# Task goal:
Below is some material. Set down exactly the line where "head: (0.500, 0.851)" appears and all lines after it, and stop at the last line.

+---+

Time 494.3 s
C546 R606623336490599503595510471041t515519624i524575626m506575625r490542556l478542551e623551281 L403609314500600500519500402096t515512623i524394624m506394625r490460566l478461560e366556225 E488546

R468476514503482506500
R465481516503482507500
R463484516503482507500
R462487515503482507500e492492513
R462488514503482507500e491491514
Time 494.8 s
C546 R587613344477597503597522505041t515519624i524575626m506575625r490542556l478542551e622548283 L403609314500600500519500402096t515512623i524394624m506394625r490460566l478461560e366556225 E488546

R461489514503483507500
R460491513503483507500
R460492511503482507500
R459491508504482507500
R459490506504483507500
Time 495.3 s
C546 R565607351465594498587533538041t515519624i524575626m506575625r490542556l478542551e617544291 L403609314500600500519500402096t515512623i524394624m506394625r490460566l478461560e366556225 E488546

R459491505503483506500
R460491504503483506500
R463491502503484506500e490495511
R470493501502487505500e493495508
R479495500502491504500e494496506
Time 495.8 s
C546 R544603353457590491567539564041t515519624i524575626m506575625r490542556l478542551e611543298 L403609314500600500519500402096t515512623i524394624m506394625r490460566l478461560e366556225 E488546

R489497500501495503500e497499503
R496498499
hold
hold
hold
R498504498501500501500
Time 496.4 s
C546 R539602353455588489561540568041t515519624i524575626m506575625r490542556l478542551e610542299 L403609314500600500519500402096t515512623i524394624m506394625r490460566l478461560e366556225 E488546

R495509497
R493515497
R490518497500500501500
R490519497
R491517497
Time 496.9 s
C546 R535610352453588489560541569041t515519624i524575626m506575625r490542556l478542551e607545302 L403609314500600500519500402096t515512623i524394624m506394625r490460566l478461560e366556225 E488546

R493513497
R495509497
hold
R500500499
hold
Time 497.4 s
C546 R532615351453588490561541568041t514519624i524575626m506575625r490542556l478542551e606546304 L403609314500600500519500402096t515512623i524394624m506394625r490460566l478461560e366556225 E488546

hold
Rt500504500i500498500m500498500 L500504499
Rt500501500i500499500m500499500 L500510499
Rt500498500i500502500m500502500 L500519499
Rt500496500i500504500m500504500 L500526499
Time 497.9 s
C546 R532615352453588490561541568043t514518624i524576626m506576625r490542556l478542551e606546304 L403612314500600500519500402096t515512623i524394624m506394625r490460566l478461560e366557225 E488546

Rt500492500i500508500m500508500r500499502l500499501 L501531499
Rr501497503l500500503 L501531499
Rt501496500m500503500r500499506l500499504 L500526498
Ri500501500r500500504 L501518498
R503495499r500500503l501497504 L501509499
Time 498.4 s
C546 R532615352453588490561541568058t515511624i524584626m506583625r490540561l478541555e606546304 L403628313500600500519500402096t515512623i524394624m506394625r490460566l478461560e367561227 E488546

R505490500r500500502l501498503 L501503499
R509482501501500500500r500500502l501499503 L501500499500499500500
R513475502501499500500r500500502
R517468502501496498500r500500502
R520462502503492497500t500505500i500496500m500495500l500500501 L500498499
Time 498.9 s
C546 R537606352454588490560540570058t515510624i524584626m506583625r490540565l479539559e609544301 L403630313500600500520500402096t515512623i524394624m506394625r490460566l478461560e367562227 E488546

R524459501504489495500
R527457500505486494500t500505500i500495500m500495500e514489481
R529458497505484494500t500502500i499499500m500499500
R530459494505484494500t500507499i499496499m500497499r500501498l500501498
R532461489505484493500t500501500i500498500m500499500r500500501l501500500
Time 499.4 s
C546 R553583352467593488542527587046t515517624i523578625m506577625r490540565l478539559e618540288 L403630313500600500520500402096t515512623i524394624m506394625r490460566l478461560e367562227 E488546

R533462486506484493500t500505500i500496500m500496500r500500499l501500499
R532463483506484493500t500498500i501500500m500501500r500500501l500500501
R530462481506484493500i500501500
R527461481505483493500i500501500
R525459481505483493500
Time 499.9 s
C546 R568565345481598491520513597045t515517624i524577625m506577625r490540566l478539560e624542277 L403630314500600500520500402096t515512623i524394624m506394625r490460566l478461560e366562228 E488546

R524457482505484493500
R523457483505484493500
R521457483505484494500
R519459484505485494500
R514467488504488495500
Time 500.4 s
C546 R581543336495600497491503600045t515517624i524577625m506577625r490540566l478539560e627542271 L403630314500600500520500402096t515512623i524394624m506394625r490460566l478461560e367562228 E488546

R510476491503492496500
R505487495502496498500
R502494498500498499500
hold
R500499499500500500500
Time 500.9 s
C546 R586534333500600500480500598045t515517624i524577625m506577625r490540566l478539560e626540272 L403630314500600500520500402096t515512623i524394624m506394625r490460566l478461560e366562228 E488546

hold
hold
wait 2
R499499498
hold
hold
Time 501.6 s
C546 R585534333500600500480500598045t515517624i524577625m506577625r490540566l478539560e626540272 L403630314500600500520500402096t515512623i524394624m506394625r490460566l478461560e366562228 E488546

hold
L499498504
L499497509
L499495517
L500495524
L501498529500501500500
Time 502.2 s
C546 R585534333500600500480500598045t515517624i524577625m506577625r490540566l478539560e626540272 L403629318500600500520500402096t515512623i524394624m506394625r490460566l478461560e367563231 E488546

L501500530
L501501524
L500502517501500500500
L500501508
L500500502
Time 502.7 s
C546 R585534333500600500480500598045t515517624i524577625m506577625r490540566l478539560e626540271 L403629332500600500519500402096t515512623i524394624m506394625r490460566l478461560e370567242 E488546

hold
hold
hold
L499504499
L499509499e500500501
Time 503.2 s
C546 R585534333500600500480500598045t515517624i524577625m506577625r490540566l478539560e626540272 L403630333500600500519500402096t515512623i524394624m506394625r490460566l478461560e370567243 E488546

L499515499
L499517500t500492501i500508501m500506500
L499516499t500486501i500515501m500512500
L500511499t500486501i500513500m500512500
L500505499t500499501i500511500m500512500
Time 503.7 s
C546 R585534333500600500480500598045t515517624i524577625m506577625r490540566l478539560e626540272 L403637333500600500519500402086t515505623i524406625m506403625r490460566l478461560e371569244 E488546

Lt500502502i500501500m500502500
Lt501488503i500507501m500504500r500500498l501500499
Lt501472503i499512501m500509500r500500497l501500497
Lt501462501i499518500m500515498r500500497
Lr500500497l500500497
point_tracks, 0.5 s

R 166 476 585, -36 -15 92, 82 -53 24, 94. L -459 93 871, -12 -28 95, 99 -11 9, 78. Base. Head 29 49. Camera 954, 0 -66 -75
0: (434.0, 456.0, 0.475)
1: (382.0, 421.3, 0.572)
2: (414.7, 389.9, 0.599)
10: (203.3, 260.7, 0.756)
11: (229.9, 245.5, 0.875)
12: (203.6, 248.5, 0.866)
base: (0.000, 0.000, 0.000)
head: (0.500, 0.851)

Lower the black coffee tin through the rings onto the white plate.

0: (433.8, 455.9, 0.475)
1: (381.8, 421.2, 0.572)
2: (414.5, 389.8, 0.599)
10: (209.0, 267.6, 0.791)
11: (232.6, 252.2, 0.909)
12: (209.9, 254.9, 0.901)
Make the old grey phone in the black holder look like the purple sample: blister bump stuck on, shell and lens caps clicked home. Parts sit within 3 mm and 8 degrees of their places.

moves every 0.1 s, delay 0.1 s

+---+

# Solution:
head: (0.500, 0.851)

Lower the black coffee tin through the rings onto the white plate.

0: (433.8, 455.9, 0.475)
1: (381.8, 421.2, 0.572)
2: (414.5, 389.8, 0.599)
10: (209.0, 267.6, 0.791)
11: (232.6, 252.2, 0.909)
12: (209.9, 254.9, 0.901)
Make the old grey phone in the black holder look like the purple sample: blister bump stuck on, shell and lens caps clicked home. Parts sit within 3 mm and 8 degrees of their places.

moves every 0.1 s, delay 0.1 s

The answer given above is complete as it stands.